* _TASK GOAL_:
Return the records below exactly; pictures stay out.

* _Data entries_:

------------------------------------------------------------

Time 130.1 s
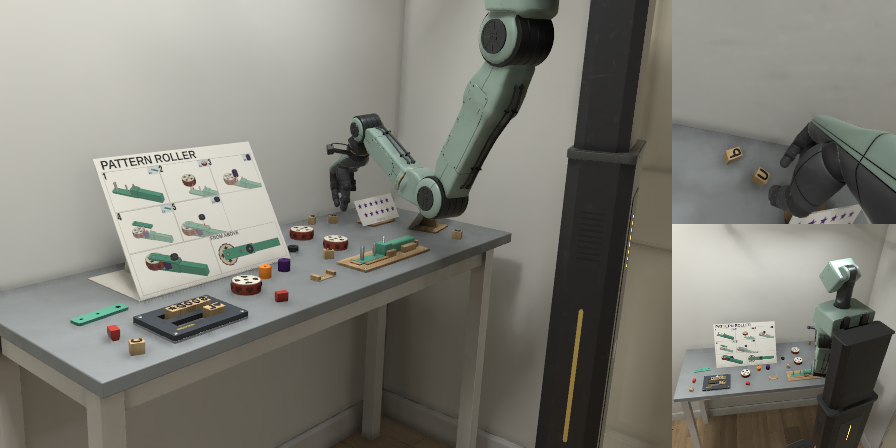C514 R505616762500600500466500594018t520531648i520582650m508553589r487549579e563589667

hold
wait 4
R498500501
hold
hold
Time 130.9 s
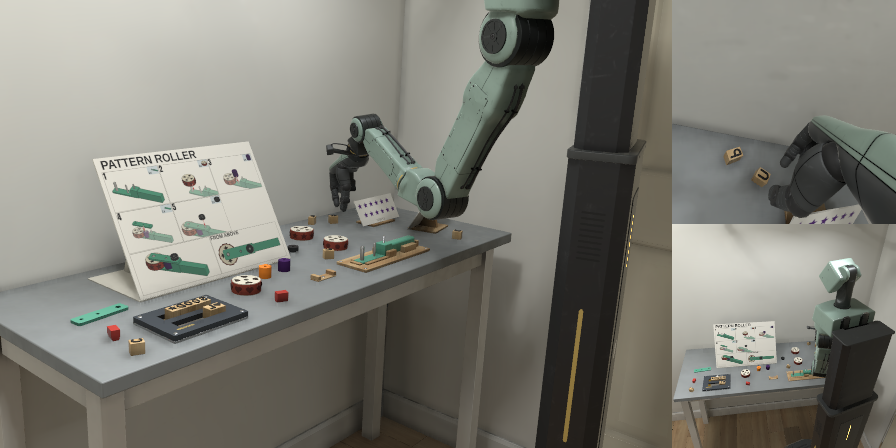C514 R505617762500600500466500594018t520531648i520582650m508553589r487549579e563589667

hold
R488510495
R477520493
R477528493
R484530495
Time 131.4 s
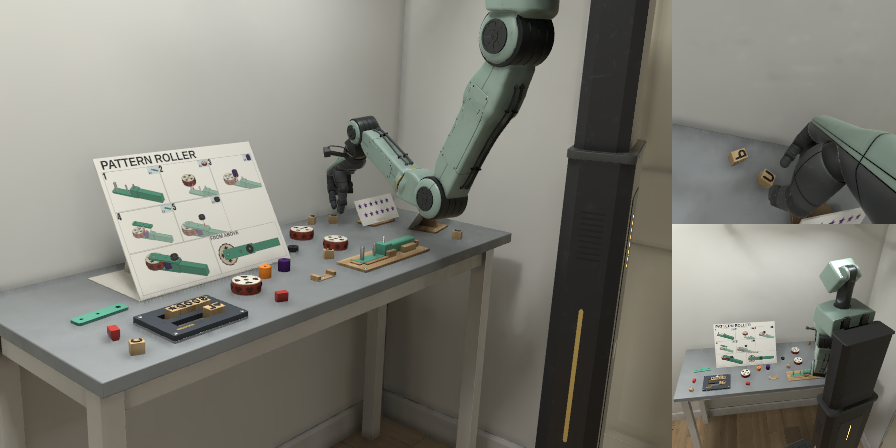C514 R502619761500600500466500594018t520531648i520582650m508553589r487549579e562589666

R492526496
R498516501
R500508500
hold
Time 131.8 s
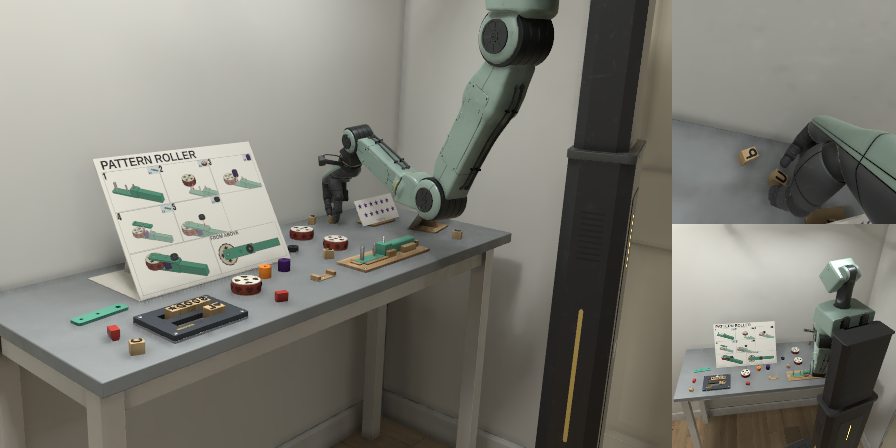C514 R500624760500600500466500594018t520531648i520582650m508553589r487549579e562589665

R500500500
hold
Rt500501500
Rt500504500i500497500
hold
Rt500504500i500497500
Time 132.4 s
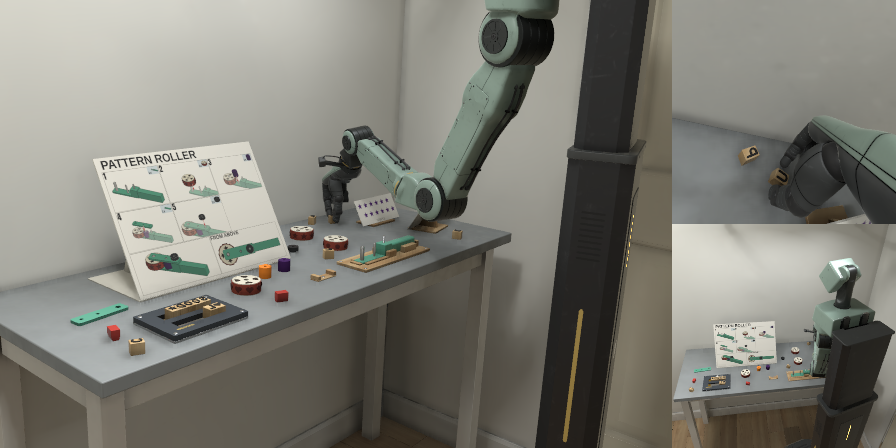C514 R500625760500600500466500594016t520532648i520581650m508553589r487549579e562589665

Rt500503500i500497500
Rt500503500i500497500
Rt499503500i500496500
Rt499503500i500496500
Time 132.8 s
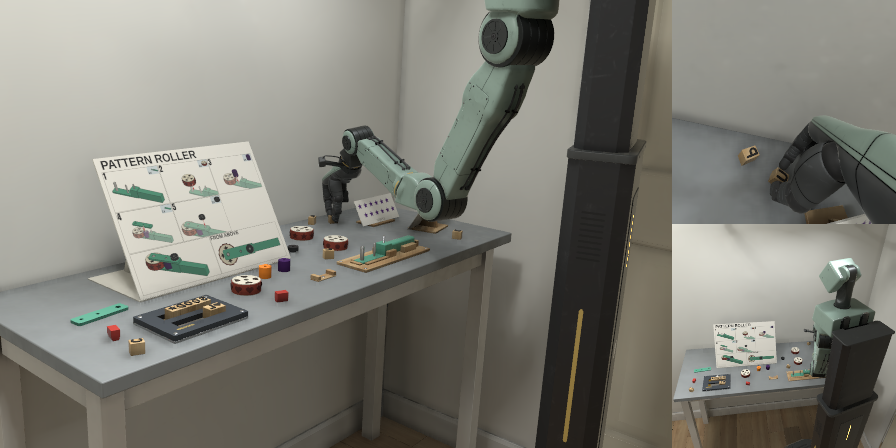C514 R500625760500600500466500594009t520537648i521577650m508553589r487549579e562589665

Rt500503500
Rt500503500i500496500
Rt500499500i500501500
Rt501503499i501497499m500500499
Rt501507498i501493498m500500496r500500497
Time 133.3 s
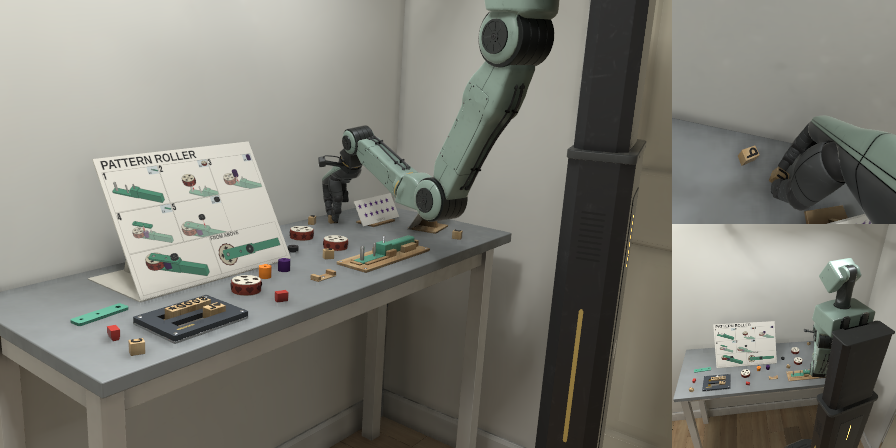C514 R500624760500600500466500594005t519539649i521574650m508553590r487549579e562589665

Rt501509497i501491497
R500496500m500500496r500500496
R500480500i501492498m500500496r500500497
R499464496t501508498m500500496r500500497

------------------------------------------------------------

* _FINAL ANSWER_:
Time 130.1 s
C514 R505616762500600500466500594018t520531648i520582650m508553589r487549579e563589667

hold
wait 4
R498500501
hold
hold
Time 130.9 s
C514 R505617762500600500466500594018t520531648i520582650m508553589r487549579e563589667

hold
R488510495
R477520493
R477528493
R484530495
Time 131.4 s
C514 R502619761500600500466500594018t520531648i520582650m508553589r487549579e562589666

R492526496
R498516501
R500508500
hold
Time 131.8 s
C514 R500624760500600500466500594018t520531648i520582650m508553589r487549579e562589665

R500500500
hold
Rt500501500
Rt500504500i500497500
hold
Rt500504500i500497500
Time 132.4 s
C514 R500625760500600500466500594016t520532648i520581650m508553589r487549579e562589665

Rt500503500i500497500
Rt500503500i500497500
Rt499503500i500496500
Rt499503500i500496500
Time 132.8 s
C514 R500625760500600500466500594009t520537648i521577650m508553589r487549579e562589665

Rt500503500
Rt500503500i500496500
Rt500499500i500501500
Rt501503499i501497499m500500499
Rt501507498i501493498m500500496r500500497
Time 133.3 s
C514 R500624760500600500466500594005t519539649i521574650m508553590r487549579e562589665

Rt501509497i501491497
R500496500m500500496r500500496
R500480500i501492498m500500496r500500497
R499464496t501508498m500500496r500500497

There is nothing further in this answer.